Six years after delivering the first approved mRNA COVID-19 vaccine and becoming a global success story, Mainz-based BioNTech is confronting a sharp reversal.
The company that had spent more than a decade developing mRNA cancer therapies and then partnered with Pfizer to produce Comirnaty in record time now said it will close manufacturing sites in Germany and Singapore, putting roughly 1,860 jobs at risk. Last quarter BioNTech reported a net loss of €532 million and first-quarter 2026 revenue of €118 million, down 35% year-on-year. Management told investors it expects COVID-19 vaccine revenues to be lower in 2026 than in 2025 and will shift all COVID manufacturing to Pfizer as part of cost-cutting measures.
Analysts say the company expanded production aggressively during the pandemic boom and is now left with idle capacity. BioNTech has also benefitted from substantial German state support for its cancer research and for the rapid vaccine effort, highlighting how a single blockbuster product reshaped the firm’s trajectory. By closing some plants and outsourcing vaccine output to Pfizer, BioNTech projects savings of about €500 million annually by 2029.
Controversy has followed several strategic decisions. In December 2025 BioNTech paid $1.25 billion (€1.06 billion) to acquire rival CureVac, securing patents and ending litigation over alleged mRNA patent infringement. When BioNTech announced its restructuring, the former CureVac facility in Tübingen was named among sites to be shut, prompting strong local backlash. The city mayor accused the company of acquiring the rival only to close its operations; trade unions and regional chambers warned that specialised know-how and skilled workers could be lost.
Investor confidence was further shaken when founders Ugur Sahin and Özlem Türeci said they will leave by year-end to start a new venture focused on next‑generation mRNA. Shares dropped about 18% after the announcement. Market participants and industry watchers have questioned whether BioNTech can maintain its scientific edge without the founders’ translational and clinical leadership. BioNTech says it will retain a small stake in the founders’ new startup.
The company is attempting to return to its original long-term mission: using mRNA to treat cancer. It is advancing late-stage oncology programs and works with partners including Bristol Myers Squibb on breast, lung and other cancer indications. BioNTech told investors it expects to have roughly 15 pivotal Phase 3 cancer trials underway by year-end, making upcoming clinical readouts critical to the firm’s future prospects.
As it reduces COVID production and reorganises, BioNTech is seeking to transform from a pandemic-era vaccine powerhouse into a diversified oncology-focused biotech.
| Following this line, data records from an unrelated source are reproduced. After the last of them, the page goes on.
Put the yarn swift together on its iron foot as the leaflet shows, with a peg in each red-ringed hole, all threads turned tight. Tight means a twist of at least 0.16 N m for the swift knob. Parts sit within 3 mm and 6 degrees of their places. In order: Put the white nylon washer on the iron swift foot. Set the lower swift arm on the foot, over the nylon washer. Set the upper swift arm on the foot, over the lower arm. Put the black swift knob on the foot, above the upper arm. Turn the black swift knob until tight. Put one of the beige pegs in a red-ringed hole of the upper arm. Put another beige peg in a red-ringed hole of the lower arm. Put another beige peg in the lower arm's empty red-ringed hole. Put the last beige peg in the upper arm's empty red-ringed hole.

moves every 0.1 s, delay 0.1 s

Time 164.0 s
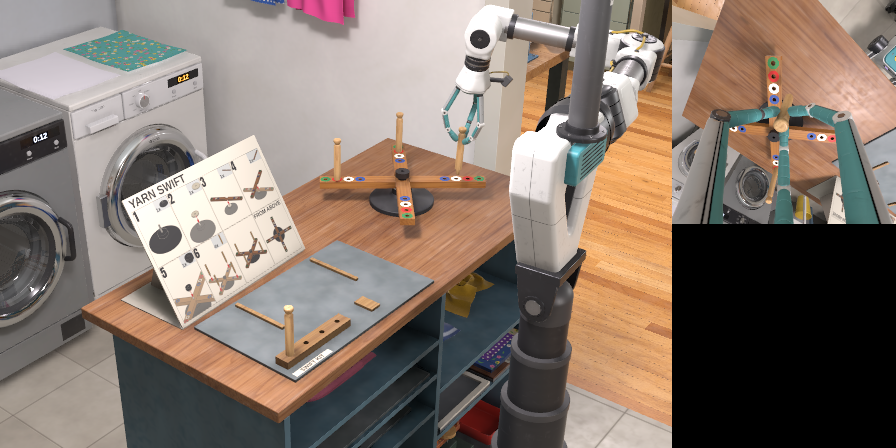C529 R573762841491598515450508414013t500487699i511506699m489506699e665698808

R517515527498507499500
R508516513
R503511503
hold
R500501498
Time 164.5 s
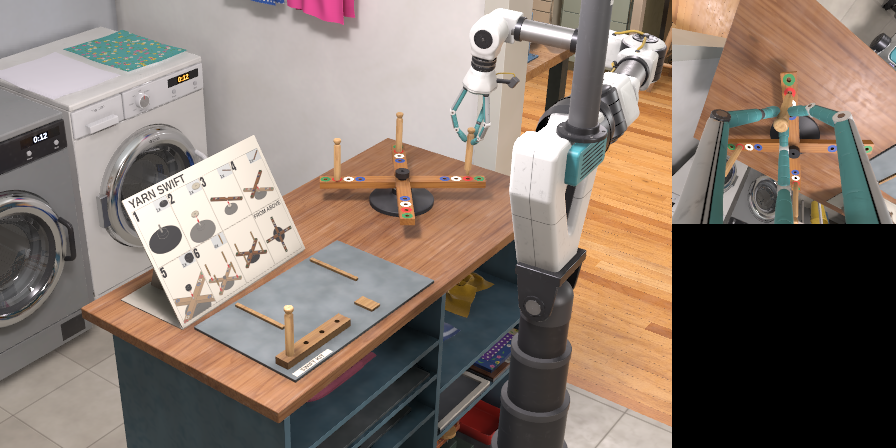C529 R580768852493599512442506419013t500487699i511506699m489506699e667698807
Whether that transition succeeds—and whether Germany’s biotech ecosystem can retain the talent and manufacturing capacity affected by recent closures—remains uncertain.
The company’s story is a reminder of how quickly fortunes can change in biotech: a laboratory breakthrough can deliver vast revenues and public acclaim, but sustaining that momentum depends on pipelines, leadership continuity and adapting to post-pandemic market realities.